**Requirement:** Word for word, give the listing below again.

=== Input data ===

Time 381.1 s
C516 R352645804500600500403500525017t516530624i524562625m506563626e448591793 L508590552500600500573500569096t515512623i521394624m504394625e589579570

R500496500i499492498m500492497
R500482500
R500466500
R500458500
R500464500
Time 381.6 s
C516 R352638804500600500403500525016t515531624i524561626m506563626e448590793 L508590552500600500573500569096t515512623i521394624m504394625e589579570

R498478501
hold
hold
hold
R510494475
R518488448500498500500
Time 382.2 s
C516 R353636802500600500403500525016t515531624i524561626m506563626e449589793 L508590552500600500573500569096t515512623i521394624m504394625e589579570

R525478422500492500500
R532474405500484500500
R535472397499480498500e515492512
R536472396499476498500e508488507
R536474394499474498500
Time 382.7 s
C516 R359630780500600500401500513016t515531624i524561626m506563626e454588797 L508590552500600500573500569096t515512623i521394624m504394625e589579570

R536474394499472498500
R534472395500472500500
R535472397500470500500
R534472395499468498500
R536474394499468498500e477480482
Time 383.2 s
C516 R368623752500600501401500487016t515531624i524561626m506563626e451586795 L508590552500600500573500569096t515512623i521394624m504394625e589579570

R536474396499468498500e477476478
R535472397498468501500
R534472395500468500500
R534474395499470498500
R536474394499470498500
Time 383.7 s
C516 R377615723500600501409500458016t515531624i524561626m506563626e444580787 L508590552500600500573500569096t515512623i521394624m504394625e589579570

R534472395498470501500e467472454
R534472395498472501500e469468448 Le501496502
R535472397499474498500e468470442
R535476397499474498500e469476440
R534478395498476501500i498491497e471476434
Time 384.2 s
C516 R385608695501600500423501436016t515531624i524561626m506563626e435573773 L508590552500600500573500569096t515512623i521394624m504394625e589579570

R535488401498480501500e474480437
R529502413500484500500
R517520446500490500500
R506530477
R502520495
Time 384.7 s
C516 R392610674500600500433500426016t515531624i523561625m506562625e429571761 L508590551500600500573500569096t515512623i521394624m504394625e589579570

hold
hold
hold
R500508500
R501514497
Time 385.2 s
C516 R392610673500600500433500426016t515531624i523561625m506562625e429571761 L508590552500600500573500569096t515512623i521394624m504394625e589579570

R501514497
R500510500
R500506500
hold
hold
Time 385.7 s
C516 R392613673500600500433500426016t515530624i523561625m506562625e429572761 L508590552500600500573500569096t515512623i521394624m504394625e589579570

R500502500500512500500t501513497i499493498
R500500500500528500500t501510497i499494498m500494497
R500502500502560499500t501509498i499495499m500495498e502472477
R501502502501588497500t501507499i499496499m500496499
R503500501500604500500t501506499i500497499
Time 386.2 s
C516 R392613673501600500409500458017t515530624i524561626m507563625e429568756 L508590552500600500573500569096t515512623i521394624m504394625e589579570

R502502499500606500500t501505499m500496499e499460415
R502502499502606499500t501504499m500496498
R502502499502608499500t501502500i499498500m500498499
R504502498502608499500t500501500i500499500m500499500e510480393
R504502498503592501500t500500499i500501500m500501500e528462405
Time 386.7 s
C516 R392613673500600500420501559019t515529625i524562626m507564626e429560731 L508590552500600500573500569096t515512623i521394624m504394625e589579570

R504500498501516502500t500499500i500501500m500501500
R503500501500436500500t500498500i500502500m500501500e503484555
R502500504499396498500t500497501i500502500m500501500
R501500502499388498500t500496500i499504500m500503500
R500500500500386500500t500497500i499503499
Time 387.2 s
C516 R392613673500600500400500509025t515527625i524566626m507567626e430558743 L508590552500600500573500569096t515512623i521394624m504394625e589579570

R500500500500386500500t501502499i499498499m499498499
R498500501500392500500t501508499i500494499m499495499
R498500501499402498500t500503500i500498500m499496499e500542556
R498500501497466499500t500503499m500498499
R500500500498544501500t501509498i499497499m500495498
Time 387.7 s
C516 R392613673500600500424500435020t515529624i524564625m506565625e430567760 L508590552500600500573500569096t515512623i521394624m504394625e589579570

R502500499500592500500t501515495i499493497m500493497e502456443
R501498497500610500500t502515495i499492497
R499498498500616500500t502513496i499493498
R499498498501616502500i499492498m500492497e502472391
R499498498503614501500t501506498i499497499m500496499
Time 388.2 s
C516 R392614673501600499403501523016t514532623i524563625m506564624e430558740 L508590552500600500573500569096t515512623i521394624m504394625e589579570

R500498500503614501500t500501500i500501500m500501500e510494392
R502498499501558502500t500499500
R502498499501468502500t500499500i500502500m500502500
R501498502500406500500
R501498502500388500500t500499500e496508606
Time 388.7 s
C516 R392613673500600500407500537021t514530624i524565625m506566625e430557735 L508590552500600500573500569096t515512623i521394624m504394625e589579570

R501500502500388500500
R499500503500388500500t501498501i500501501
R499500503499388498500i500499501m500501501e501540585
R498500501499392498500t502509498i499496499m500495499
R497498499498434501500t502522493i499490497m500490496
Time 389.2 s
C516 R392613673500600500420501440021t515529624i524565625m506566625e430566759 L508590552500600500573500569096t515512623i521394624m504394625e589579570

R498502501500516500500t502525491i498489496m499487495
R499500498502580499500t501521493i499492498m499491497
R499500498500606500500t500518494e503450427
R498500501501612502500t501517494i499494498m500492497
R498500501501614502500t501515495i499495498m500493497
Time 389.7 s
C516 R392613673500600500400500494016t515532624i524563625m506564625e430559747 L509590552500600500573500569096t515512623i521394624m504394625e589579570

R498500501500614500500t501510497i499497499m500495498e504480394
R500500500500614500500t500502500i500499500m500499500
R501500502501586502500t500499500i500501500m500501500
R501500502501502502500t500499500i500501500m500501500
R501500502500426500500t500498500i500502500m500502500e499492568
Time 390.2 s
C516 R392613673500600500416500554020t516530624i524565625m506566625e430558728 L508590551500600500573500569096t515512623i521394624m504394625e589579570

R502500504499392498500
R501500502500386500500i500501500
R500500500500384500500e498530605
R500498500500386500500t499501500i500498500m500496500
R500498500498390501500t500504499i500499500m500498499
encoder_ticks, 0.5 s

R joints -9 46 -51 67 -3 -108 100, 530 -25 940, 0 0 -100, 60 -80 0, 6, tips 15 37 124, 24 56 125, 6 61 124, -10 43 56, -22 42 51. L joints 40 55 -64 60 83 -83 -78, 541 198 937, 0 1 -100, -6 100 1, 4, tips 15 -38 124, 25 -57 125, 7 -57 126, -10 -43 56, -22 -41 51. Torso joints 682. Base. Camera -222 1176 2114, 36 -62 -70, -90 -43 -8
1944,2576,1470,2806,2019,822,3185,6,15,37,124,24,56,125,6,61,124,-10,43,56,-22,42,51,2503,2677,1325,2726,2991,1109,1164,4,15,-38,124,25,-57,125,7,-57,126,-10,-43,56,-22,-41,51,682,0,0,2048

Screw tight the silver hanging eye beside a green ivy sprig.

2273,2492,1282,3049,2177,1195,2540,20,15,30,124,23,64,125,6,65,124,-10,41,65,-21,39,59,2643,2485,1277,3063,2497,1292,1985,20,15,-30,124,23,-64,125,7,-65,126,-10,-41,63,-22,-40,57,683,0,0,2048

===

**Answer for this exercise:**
Time 381.1 s
C516 R352645804500600500403500525017t516530624i524562625m506563626e448591793 L508590552500600500573500569096t515512623i521394624m504394625e589579570

R500496500i499492498m500492497
R500482500
R500466500
R500458500
R500464500
Time 381.6 s
C516 R352638804500600500403500525016t515531624i524561626m506563626e448590793 L508590552500600500573500569096t515512623i521394624m504394625e589579570

R498478501
hold
hold
hold
R510494475
R518488448500498500500
Time 382.2 s
C516 R353636802500600500403500525016t515531624i524561626m506563626e449589793 L508590552500600500573500569096t515512623i521394624m504394625e589579570

R525478422500492500500
R532474405500484500500
R535472397499480498500e515492512
R536472396499476498500e508488507
R536474394499474498500
Time 382.7 s
C516 R359630780500600500401500513016t515531624i524561626m506563626e454588797 L508590552500600500573500569096t515512623i521394624m504394625e589579570

R536474394499472498500
R534472395500472500500
R535472397500470500500
R534472395499468498500
R536474394499468498500e477480482
Time 383.2 s
C516 R368623752500600501401500487016t515531624i524561626m506563626e451586795 L508590552500600500573500569096t515512623i521394624m504394625e589579570

R536474396499468498500e477476478
R535472397498468501500
R534472395500468500500
R534474395499470498500
R536474394499470498500
Time 383.7 s
C516 R377615723500600501409500458016t515531624i524561626m506563626e444580787 L508590552500600500573500569096t515512623i521394624m504394625e589579570

R534472395498470501500e467472454
R534472395498472501500e469468448 Le501496502
R535472397499474498500e468470442
R535476397499474498500e469476440
R534478395498476501500i498491497e471476434
Time 384.2 s
C516 R385608695501600500423501436016t515531624i524561626m506563626e435573773 L508590552500600500573500569096t515512623i521394624m504394625e589579570

R535488401498480501500e474480437
R529502413500484500500
R517520446500490500500
R506530477
R502520495
Time 384.7 s
C516 R392610674500600500433500426016t515531624i523561625m506562625e429571761 L508590551500600500573500569096t515512623i521394624m504394625e589579570

hold
hold
hold
R500508500
R501514497
Time 385.2 s
C516 R392610673500600500433500426016t515531624i523561625m506562625e429571761 L508590552500600500573500569096t515512623i521394624m504394625e589579570

R501514497
R500510500
R500506500
hold
hold
Time 385.7 s
C516 R392613673500600500433500426016t515530624i523561625m506562625e429572761 L508590552500600500573500569096t515512623i521394624m504394625e589579570

R500502500500512500500t501513497i499493498
R500500500500528500500t501510497i499494498m500494497
R500502500502560499500t501509498i499495499m500495498e502472477
R501502502501588497500t501507499i499496499m500496499
R503500501500604500500t501506499i500497499
Time 386.2 s
C516 R392613673501600500409500458017t515530624i524561626m507563625e429568756 L508590552500600500573500569096t515512623i521394624m504394625e589579570

R502502499500606500500t501505499m500496499e499460415
R502502499502606499500t501504499m500496498
R502502499502608499500t501502500i499498500m500498499
R504502498502608499500t500501500i500499500m500499500e510480393
R504502498503592501500t500500499i500501500m500501500e528462405
Time 386.7 s
C516 R392613673500600500420501559019t515529625i524562626m507564626e429560731 L508590552500600500573500569096t515512623i521394624m504394625e589579570

R504500498501516502500t500499500i500501500m500501500
R503500501500436500500t500498500i500502500m500501500e503484555
R502500504499396498500t500497501i500502500m500501500
R501500502499388498500t500496500i499504500m500503500
R500500500500386500500t500497500i499503499
Time 387.2 s
C516 R392613673500600500400500509025t515527625i524566626m507567626e430558743 L508590552500600500573500569096t515512623i521394624m504394625e589579570

R500500500500386500500t501502499i499498499m499498499
R498500501500392500500t501508499i500494499m499495499
R498500501499402498500t500503500i500498500m499496499e500542556
R498500501497466499500t500503499m500498499
R500500500498544501500t501509498i499497499m500495498
Time 387.7 s
C516 R392613673500600500424500435020t515529624i524564625m506565625e430567760 L508590552500600500573500569096t515512623i521394624m504394625e589579570

R502500499500592500500t501515495i499493497m500493497e502456443
R501498497500610500500t502515495i499492497
R499498498500616500500t502513496i499493498
R499498498501616502500i499492498m500492497e502472391
R499498498503614501500t501506498i499497499m500496499
Time 388.2 s
C516 R392614673501600499403501523016t514532623i524563625m506564624e430558740 L508590552500600500573500569096t515512623i521394624m504394625e589579570

R500498500503614501500t500501500i500501500m500501500e510494392
R502498499501558502500t500499500
R502498499501468502500t500499500i500502500m500502500
R501498502500406500500
R501498502500388500500t500499500e496508606
Time 388.7 s
C516 R392613673500600500407500537021t514530624i524565625m506566625e430557735 L508590552500600500573500569096t515512623i521394624m504394625e589579570

R501500502500388500500
R499500503500388500500t501498501i500501501
R499500503499388498500i500499501m500501501e501540585
R498500501499392498500t502509498i499496499m500495499
R497498499498434501500t502522493i499490497m500490496
Time 389.2 s
C516 R392613673500600500420501440021t515529624i524565625m506566625e430566759 L508590552500600500573500569096t515512623i521394624m504394625e589579570

R498502501500516500500t502525491i498489496m499487495
R499500498502580499500t501521493i499492498m499491497
R499500498500606500500t500518494e503450427
R498500501501612502500t501517494i499494498m500492497
R498500501501614502500t501515495i499495498m500493497
Time 389.7 s
C516 R392613673500600500400500494016t515532624i524563625m506564625e430559747 L509590552500600500573500569096t515512623i521394624m504394625e589579570

R498500501500614500500t501510497i499497499m500495498e504480394
R500500500500614500500t500502500i500499500m500499500
R501500502501586502500t500499500i500501500m500501500
R501500502501502502500t500499500i500501500m500501500
R501500502500426500500t500498500i500502500m500502500e499492568
Time 390.2 s
C516 R392613673500600500416500554020t516530624i524565625m506566625e430558728 L508590551500600500573500569096t515512623i521394624m504394625e589579570

R502500504499392498500
R501500502500386500500i500501500
R500500500500384500500e498530605
R500498500500386500500t499501500i500498500m500496500
R500498500498390501500t500504499i500499500m500498499
encoder_ticks, 0.5 s

R joints -9 46 -51 67 -3 -108 100, 530 -25 940, 0 0 -100, 60 -80 0, 6, tips 15 37 124, 24 56 125, 6 61 124, -10 43 56, -22 42 51. L joints 40 55 -64 60 83 -83 -78, 541 198 937, 0 1 -100, -6 100 1, 4, tips 15 -38 124, 25 -57 125, 7 -57 126, -10 -43 56, -22 -41 51. Torso joints 682. Base. Camera -222 1176 2114, 36 -62 -70, -90 -43 -8
1944,2576,1470,2806,2019,822,3185,6,15,37,124,24,56,125,6,61,124,-10,43,56,-22,42,51,2503,2677,1325,2726,2991,1109,1164,4,15,-38,124,25,-57,125,7,-57,126,-10,-43,56,-22,-41,51,682,0,0,2048

Screw tight the silver hanging eye beside a green ivy sprig.

2273,2492,1282,3049,2177,1195,2540,20,15,30,124,23,64,125,6,65,124,-10,41,65,-21,39,59,2643,2485,1277,3063,2497,1292,1985,20,15,-30,124,23,-64,125,7,-65,126,-10,-41,63,-22,-40,57,683,0,0,2048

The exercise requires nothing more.